Элоиза тоже увидела Джона. Не говоря ни слова, она выволокла дочь из-за стола и отвела в детскую.
– Без завтрака, – вынесла она окончательный приговор и ушла, на прощание наградив плачущую девочку увесистым шлепком по заду.
– Не слишком ли сильно ты ее наказываешь? – тихо спросил Джон, когда Элоиза вернулась в столовую, чтобы закончить завтрак. – Ведь ей только недавно исполнилось три.
У Элоизы, наливавшей себе вторую чашку кофе, сильно тряслись руки, и Джон решил, что она раскаивается, но он ошибся. Просто припадок ярости еще не прошел.
– Если ее не наказывать, – отрезала она, – из нее вырастет малолетняя преступница. Детям нужна дисциплина.

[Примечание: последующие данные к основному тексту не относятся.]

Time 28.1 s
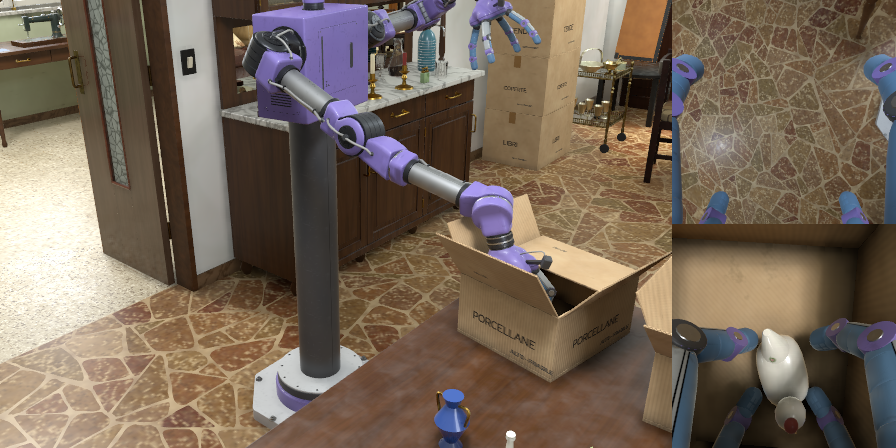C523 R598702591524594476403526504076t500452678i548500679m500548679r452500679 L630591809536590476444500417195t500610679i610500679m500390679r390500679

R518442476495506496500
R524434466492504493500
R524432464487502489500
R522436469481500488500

– Но, может, не такая жесткая… – неуверенно начал Джон и замолчал. Его собственные родители были мягкосердечны. Внезапное бешенство Элоизы не на шутку испугало его. Вместе с тем, с тех пор как родилась Габриэлла, Элоиза сильно переменилась. Она постоянно нервничала, раздражалась, сердилась по пустякам. И хотя со своей мечтой о большой, счастливой семье Джон уже давно расстался, Элоизу ему терять не хотелось.
– Не такой уж это ужасный проступок, – проговорил он как можно спокойнее. – В конце концов, она сделала это не нарочно.

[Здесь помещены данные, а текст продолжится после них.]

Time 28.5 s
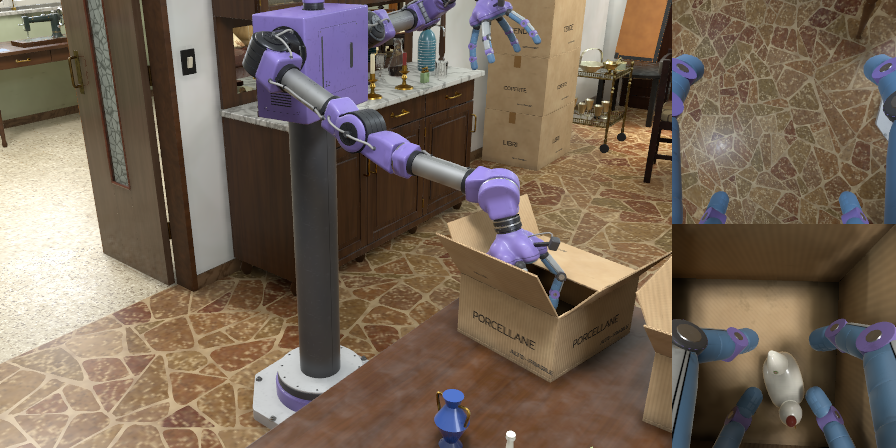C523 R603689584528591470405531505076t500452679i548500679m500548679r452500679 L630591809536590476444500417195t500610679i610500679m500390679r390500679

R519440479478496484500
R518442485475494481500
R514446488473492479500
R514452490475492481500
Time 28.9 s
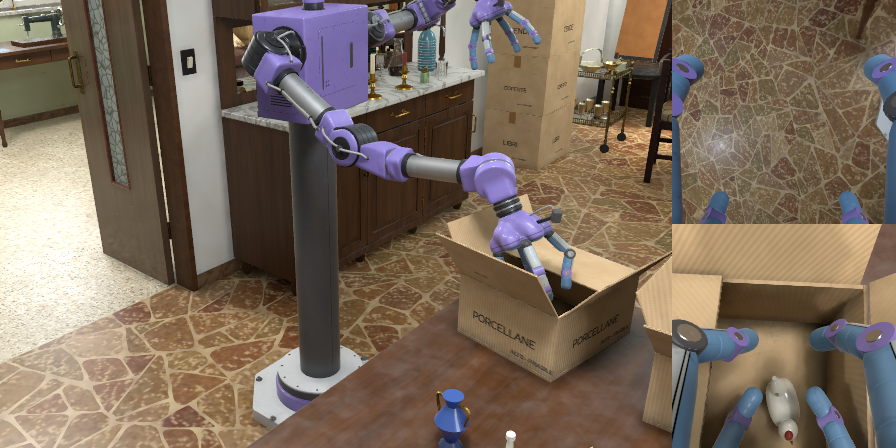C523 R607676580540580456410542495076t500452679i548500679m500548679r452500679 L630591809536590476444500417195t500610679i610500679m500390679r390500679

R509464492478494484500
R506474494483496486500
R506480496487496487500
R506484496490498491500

– Не нарочно?! – взвилась Элоиза. – Да она просто швырнула тарелку на пол! Я видела это своими собственными глазами. Ей всего три года, а она уже становится неуправляемой. Все начинается с капризов, Джон.
– Но что, если это не каприз? Может быть, она заболевает… – сказал Джон и осекся. Все его попытки как-то защитить Габриэллу только ухудшали дело. Лицо Элоизы снова покраснело и сделалось злым.
– Воспитывать Габриэллу – моя задача, – процедила она сквозь стиснутые зубы. – Девчонка совсем отбилась от рук, надо ее приструнить. И, будь добр, не вмешивайся. Я же не лезу в твои дела!
С этими словами Элоиза пулей вылетела из столовой, так и не допив свой кофе.
С этого дня Элоиза действительно с пугающим рвением взялась за Габриэллу. Не проходило и дня, чтобы девочка не совершила какого-нибудь проступка, который вознаграждался немедленной пощечиной, оплеухой, шлепком. Именно в этот период из пыльных глубин старого гардероба появился узкий желтый ремешок из толстой свиной кожи, который Элоиза все чаще и чаще пускала в дело. Запачканное платье, зеленые травяные пятна на коленях, царапина на руке, оставленная соседским котенком, пятнышко пыли на башмаках – все эти кошмарные преступления вызывали в Элоизе бешеную злобу, которую она без стеснения срывала на дочери. Когда же незадолго до своего четвертого дня рождения Габриэлла случайно порезала палец осколком бутылки (он казался таким красивеньким, когда лежал и переливался на солнце) и закапала кровью новую блузку, ярости Элоизы не было пределов. Ремешок трудился над крошечной попкой девочки не меньше получаса, так что еще три дня она не могла нормально сидеть. А это, в свою очередь, снова раздражало Элоизу, которая была совершенно уверена, что дочь нарочно вертится на стуле, стараясь вызвать к себе жалость или – вероятнее всего! – еще больше досадить матери.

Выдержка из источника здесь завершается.